Wednesday 7 October 2009

Any alternatives to Dogs and Vomit?

After much apocalyptic huffing and puffing last year, which involved touching each one of us for three grand a taxpayer to bail them out, UK Bankers seem to be back to business as usual. Holy Scripture (Proverbs 26:11) suggests that it is the nature of dogs to return to their own vomit, and sows, having washed, to go back out there and roll in the mud. Nick Baines reflects some of the anger and frustration many feel at all this:

Let’s get this straight. Some of my friends are bankers. I don’t have a problem with bankers getting paid for the work they do. Some bankers should get paid more than others. Big bankers should get paid big salaries. But bonuses should be rationalised and spread about the people who work at all levels of the business. How do you justify a single individual getting a one-off (almost guaranteed each year) payment amounting to many multiples of what the ordinary bank staff earn in several years? And whose money is it that they are playing with anyway?

It’s certainly a shame if a good crisis has been wasted.

One development I will be watching this year, after discovering philanthropic microfinance through Kiva, is the growth (or not) of Zopa. Billed as the “eBay of banking,” this is a microfinance site that enables people to borrow or lend directly with minimized middleman profiteering. Risks are potentially higher, but not perhaps by as much as you would think, and returns rates have held up much better than convnentional banks in the past year or so. For a small investor, there’s more flexibility and returns are substantially higher than anything you would have got last year from the UK high street with its pathetic levels of customer satisfaction, up t0 20 point differentials between bank rate and their rate, and fat markups for the fat system.

As ordinary low-risk borrowers and lenders increasingly use microfinance sites, what’s holding back change? Personal inertia — apparently disgruntled Brits are more likely to change their partners than their banks. Also Brits are not currently awash with cash, being legendarily more inclined to borrow than to save. Finally, the UK tax régime around savings income isn’t (yet?) favourable to such direct ways of saving — or indeed any ways of saving?

However, the times are a’changing, and if direct lending sites, presently a bit of a joke, develop, the Drones Club with its fat bonuses and useless customer service could be begin to experience an interesting run for our money.

3 comments:

Erika Baker said...

Did you ever look at MyC4? Is there anything genuinely different between that and Kiva and Zopa, and would you recommend one over the other for any particular reasons?

Having said that, did you see the article in last week's Saturday or Sunday Times on the Grameen bank, which pioneered micro loans, that seemed to suggest that their overal impact is not as great as had been hoped? Admittedly, they only looked at the impact on the local economy after 12 months, but still, there appears to be a concern whether this will turn out to be yet another scheme that does little more than make the investors feel good about themselves.

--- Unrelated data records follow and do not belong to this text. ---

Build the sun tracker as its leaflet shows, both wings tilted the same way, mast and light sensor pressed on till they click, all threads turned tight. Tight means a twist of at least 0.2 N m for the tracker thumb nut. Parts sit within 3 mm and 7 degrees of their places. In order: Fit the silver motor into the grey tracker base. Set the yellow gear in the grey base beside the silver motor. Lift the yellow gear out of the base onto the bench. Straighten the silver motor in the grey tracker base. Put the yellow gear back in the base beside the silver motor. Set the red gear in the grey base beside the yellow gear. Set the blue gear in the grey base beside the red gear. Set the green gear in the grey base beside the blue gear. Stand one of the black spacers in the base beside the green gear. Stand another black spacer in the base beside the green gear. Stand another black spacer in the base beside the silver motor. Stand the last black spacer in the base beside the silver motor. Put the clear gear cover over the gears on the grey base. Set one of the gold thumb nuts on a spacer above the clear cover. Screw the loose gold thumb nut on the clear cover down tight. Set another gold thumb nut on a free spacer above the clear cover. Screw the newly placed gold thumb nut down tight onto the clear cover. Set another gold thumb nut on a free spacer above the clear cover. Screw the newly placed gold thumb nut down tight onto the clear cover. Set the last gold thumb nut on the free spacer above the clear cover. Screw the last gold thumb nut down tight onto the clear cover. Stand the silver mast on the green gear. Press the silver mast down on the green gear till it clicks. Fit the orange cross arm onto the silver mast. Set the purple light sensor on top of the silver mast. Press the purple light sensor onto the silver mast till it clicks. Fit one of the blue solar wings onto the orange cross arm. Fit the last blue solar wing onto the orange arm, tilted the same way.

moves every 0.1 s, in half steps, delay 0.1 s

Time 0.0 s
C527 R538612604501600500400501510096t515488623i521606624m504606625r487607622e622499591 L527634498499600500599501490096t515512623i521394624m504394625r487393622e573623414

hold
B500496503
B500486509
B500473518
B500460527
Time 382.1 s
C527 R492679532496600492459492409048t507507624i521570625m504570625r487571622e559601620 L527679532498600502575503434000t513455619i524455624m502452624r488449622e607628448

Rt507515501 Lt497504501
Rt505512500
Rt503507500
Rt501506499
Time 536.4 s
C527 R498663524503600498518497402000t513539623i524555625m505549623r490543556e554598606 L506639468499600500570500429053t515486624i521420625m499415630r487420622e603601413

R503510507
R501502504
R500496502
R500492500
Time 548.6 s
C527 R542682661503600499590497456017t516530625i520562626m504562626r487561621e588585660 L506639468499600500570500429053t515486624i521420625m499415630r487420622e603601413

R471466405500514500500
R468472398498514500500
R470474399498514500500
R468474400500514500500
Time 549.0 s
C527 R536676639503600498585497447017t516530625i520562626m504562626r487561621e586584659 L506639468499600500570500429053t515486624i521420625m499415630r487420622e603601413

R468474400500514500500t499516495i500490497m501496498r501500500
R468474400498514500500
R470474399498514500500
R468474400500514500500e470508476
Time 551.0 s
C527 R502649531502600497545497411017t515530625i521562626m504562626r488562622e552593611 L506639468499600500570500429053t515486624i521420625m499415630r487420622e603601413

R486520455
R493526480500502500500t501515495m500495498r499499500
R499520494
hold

I hope that will prove to be wrong!

I would also suggest that promoting these schemes under the heading of investment or savings may not be as helpful as promoting them under the heading of aid, charitable giving etc, precisely for the reasons you list in your post.

Bishop Alan Wilson said...

Erika,

Thanks: I did check out MyC4, and it looks very interesting. It is limited to Africa, and the main advantage I had hoped for (lower interest rates) wasn't quite happening as well as I'd have hoped with the comparatively mall number of loans out. However it lokos like a really good idea, and I should have mentioned it with Kiva. Ditto Grameen which we have talked about on the Oxford BSR. I think a lot would depend on how they measured impact — total impact in dollar terms within the macro-economy would take a very long time to be significant, but impact in proportionate terms on the small business sector should be higher. I can see that these microfinance outfits are not yet all they could be. I wonder whether ahyone will ever get to do to finance what Amazon did to bookselling, or eBay to retailing...

Megaan, for the sheer joy of your having asked, and because I like the range of stuff that has caught your eye, I'll give it a feed for a week or so and see how it works out...

Erika Baker said...

Alan
I agree, the general level of interest rates on MyC4 is not as low as it could and should be.

But at least the system gives every individual lender the opportunity to set their own interest rate and thereby at least make their own small contribution to a large problem.
Maybe in the absence of a lending Amazon, this is all we can ever do?